You can configure the connectTimeout and clientTimeout properties on the nexusPublishing extension to set the connect and read/write timeouts (both default to 5 minutes). Good luck!


Behind the scenes

The plugin does the following:

  • configure a Maven artifact repository for each repository defined in the nexusPublishing { repositories { ... } } block in each subproject that applies the maven-publish plugin
  • creates a retrieve{repository.name.capitalize()}StagingProfile task that retrieves the staging profile id from the remote Nexus repository.
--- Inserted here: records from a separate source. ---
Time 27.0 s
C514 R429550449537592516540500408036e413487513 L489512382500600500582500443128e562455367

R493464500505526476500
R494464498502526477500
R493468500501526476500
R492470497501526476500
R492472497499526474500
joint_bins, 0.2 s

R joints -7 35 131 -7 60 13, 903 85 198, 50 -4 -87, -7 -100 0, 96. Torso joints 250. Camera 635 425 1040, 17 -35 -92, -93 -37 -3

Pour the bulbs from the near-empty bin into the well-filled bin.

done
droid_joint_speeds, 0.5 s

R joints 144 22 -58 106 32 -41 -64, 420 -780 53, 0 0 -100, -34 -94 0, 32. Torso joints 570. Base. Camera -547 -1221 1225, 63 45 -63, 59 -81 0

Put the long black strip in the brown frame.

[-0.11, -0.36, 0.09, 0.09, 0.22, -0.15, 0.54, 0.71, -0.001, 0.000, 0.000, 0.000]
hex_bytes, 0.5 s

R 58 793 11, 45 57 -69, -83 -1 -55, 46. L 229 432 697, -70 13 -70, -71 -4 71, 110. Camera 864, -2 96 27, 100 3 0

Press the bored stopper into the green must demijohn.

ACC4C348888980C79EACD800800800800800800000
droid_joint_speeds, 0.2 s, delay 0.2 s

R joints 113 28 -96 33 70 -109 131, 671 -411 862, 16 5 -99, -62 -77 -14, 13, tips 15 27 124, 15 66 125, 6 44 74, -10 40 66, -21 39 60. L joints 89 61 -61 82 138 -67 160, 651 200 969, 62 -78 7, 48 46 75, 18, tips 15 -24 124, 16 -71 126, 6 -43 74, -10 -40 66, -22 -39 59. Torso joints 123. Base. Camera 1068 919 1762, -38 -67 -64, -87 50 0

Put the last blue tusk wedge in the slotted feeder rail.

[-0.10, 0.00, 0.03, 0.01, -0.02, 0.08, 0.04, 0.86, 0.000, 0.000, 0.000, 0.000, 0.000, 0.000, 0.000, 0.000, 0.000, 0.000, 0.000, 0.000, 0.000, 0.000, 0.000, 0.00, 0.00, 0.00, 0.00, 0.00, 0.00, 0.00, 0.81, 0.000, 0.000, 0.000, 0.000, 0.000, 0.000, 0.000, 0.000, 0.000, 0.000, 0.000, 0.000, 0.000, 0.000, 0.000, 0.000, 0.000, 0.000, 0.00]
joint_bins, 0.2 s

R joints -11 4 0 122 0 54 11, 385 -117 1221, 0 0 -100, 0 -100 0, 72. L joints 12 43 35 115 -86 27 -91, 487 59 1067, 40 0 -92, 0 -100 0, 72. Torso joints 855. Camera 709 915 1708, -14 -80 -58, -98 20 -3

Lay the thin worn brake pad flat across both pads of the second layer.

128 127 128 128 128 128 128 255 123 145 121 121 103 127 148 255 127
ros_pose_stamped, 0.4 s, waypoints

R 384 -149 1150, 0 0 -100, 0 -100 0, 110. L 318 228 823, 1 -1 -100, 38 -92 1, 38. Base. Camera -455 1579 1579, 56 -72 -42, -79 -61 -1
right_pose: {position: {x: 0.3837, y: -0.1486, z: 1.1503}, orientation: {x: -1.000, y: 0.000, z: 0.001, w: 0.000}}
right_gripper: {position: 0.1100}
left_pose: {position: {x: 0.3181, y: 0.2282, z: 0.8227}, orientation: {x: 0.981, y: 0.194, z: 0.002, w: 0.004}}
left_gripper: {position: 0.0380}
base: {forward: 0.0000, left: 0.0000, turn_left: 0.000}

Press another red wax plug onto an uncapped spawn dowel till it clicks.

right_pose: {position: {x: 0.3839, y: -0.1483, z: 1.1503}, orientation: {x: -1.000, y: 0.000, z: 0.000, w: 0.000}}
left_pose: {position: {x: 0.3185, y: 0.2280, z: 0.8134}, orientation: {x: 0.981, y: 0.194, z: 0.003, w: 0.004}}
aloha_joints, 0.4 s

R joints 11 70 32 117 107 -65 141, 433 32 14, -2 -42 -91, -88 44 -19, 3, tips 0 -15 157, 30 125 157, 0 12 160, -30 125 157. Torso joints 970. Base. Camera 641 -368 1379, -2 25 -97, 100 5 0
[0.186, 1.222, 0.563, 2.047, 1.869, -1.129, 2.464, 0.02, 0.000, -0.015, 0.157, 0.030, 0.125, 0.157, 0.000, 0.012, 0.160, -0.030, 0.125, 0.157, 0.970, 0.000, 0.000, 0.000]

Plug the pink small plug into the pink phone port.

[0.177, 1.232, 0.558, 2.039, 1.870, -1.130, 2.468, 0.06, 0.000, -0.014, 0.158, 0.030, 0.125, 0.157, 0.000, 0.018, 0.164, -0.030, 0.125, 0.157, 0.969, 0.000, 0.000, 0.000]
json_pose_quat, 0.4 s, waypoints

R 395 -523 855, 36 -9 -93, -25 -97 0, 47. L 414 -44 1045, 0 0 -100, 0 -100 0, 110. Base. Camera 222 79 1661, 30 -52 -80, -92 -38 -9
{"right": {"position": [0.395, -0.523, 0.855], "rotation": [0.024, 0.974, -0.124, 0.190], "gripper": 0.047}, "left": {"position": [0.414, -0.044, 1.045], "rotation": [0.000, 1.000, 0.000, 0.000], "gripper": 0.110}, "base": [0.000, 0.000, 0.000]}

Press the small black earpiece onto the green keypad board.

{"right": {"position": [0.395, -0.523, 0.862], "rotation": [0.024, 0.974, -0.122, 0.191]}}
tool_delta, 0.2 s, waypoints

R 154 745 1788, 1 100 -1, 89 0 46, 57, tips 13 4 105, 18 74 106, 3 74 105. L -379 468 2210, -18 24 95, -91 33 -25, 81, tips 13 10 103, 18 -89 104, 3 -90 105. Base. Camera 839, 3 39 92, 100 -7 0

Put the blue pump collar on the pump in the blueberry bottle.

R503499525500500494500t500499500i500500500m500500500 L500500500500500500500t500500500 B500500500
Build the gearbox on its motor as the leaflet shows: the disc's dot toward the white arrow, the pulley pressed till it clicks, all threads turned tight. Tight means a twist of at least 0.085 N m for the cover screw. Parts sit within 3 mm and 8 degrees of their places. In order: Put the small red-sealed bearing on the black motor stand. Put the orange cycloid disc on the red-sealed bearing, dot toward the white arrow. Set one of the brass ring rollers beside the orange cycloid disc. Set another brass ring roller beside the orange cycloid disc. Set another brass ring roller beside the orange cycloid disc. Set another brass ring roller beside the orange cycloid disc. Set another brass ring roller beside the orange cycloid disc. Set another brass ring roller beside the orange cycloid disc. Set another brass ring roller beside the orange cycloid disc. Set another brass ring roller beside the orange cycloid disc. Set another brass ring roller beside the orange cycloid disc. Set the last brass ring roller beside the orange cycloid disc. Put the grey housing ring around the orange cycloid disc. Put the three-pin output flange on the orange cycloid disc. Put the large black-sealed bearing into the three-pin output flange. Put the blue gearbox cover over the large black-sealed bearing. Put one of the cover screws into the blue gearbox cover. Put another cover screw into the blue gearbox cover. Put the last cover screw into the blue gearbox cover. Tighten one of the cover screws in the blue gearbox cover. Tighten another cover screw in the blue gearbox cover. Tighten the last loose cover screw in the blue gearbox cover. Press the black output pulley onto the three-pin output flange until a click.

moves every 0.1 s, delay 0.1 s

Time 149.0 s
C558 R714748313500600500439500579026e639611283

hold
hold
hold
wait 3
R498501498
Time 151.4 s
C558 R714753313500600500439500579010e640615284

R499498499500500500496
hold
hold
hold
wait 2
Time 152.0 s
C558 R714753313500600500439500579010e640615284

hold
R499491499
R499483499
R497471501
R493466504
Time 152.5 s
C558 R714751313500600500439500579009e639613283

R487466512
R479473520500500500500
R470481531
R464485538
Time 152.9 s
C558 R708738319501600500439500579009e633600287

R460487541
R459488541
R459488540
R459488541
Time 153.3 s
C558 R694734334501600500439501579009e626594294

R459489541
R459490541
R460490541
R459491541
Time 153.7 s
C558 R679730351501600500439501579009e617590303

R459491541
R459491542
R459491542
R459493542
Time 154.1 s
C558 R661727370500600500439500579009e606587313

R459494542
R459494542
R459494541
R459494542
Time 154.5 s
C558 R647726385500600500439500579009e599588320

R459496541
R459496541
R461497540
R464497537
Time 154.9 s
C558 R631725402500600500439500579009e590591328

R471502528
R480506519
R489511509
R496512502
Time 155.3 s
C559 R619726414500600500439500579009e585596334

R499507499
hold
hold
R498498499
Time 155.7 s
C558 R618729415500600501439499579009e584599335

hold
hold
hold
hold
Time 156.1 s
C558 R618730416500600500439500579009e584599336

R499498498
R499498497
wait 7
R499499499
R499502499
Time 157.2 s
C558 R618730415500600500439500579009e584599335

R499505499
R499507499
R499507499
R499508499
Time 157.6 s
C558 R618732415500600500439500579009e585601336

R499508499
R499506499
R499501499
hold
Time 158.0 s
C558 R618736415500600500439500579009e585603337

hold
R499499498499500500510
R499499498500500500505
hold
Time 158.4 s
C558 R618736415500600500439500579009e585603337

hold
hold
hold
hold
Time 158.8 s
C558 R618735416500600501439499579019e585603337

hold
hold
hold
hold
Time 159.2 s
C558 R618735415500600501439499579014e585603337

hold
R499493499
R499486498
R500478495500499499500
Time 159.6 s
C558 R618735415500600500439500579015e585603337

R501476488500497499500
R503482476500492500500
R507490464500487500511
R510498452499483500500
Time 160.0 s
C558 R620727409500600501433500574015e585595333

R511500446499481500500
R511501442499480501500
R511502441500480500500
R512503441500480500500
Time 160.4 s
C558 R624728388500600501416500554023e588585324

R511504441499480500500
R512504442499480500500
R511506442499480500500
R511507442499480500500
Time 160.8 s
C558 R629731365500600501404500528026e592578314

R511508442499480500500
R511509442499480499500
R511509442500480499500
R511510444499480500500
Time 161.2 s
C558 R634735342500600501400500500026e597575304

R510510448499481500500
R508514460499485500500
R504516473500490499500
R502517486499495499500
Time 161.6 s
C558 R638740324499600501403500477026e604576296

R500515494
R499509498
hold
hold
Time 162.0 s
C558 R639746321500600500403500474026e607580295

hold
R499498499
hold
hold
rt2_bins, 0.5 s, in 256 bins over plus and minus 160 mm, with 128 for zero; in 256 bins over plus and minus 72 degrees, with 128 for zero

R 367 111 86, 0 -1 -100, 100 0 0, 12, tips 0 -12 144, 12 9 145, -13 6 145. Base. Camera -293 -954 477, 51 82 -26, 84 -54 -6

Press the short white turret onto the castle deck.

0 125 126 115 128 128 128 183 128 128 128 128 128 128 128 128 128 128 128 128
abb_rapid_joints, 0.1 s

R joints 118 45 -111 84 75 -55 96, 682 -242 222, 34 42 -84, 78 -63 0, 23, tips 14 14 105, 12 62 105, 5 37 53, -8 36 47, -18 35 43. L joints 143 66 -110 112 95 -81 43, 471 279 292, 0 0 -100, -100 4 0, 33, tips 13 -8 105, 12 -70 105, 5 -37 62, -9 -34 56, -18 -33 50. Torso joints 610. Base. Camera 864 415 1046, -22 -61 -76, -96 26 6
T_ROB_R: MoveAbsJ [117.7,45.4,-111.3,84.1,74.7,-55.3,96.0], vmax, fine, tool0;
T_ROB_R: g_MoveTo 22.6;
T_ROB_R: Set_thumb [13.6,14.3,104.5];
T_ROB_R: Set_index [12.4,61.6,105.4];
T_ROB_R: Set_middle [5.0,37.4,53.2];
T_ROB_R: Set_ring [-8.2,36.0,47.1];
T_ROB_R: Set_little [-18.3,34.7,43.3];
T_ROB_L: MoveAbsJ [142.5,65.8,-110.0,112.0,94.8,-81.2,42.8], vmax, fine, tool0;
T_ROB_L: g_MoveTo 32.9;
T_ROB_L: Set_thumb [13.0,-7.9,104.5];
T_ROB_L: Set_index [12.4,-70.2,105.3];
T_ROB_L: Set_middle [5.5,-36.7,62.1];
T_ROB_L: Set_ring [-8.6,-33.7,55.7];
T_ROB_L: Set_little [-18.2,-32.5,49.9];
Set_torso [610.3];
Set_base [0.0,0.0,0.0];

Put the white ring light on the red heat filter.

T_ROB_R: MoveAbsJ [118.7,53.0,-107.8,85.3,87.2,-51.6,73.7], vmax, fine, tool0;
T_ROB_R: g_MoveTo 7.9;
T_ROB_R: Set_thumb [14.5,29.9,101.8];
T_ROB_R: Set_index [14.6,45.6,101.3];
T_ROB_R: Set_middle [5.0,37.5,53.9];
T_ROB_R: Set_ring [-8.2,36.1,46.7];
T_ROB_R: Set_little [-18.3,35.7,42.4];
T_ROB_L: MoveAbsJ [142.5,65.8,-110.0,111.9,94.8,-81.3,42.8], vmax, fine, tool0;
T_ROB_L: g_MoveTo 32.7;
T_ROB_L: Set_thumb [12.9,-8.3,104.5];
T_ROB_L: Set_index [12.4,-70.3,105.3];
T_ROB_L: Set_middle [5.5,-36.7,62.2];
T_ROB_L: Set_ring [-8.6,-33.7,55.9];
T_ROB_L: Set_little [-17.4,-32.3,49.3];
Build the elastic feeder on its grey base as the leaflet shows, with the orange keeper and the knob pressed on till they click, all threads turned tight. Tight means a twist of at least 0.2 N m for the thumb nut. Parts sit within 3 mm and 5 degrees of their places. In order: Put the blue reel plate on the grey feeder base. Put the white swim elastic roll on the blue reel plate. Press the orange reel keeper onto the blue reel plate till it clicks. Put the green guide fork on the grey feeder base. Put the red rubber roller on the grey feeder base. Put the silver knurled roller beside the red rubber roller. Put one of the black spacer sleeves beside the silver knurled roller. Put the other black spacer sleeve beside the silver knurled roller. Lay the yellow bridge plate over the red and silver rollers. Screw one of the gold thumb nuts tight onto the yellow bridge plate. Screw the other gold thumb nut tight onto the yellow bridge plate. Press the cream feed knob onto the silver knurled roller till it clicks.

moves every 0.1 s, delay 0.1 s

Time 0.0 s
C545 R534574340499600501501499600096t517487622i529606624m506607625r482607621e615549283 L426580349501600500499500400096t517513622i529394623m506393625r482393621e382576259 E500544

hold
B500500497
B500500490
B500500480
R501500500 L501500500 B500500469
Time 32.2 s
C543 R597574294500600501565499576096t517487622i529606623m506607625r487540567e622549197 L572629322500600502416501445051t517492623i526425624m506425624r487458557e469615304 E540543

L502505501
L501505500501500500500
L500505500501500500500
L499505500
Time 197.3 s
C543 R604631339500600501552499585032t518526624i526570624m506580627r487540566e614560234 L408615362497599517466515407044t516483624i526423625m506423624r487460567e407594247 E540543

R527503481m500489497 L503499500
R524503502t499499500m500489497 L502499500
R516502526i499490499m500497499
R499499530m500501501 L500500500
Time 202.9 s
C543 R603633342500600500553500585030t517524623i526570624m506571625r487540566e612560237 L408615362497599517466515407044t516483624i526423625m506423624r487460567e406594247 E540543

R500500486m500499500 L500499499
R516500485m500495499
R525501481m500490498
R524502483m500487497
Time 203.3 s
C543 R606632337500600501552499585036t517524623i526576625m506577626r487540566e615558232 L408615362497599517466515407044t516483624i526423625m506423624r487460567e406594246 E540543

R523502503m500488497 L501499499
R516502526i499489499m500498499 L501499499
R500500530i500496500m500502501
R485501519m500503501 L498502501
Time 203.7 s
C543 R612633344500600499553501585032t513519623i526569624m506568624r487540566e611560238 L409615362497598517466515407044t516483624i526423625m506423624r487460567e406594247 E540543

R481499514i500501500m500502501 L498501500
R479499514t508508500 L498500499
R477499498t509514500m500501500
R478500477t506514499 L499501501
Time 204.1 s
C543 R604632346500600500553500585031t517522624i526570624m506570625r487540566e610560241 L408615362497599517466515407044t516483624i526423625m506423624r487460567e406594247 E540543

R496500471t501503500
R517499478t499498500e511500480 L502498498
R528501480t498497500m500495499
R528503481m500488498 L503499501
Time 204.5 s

This is a diagnostic task to enable setting the configuration property stagingProfileId in nexusPublishing { repositories { myRepository { ... } } }. Specifying the configuration property rather than relying on the API call is considered a performance optimization.
  • create a initialize${repository.name.capitalize()}StagingRepository task that starts a new staging repository in case the project's version does not end with -SNAPSHOT (customizable via the useStaging property) and sets the URL of the corresponding Maven artifact repository accordingly. In case of a multi-project build, all subprojects with the same nexusUrl will use the same staging repository.
  • make all publishing tasks for each configured repository depend on the initialize${repository.name.capitalize()}StagingRepository task
  • create a publishTo${repository.name.capitalize()} lifecycle task that depends on all publishing tasks for the corresponding Maven artifact repository
  • create close${repository.name.capitalize()}StagingRepository and release${repository.name.capitalize()}StagingRepository tasks that must run after the all publishing tasks
    • to simplify the common use case also a closeAndRelease${repository.name.capitalize()}StagingRepository task is created which depends on all the close* and release* tasks for a given repository

Historical background

In 2015, Marcin Zajączkowski created gradle-nexus-staging-plugin which was providing an ability to close and release staging repositories in Nexus repository manager. It opened an opportunity to manage releasing Gradle projects to Maven Central completely from code. Over the years, it has been adopted by various projects across the globe, however there was a small problem. Due to technical limitations in the publishing process in Gradle, it was required to use heuristics to track implicitly created staging repositories, what often failed for multiple repositories in a given state. The situation became even worse when Travis changed its network architecture in late 2019 and the majority of releases started to fail. Here, Marc Philipp entered the stage who created Nexus Publish Plugin which was enriching the publishing mechanism in Gradle to explicitly create staging repositories and publish (upload) artifacts directly to it.

Those two plugins nicely worked together, providing a reliable way to handle publishing artifacts to Maven Central (and to other Nexus instances in general). However, the need of using two plugins was very often confusing for users. As a result, an idea to create one plugin mixing the aforementioned capabilities emerged. It materialized in 2020/2021 as Gradle Nexus Publish Plugin, an effect of combined work of Marc and Marcin, supported by a pack of contributors.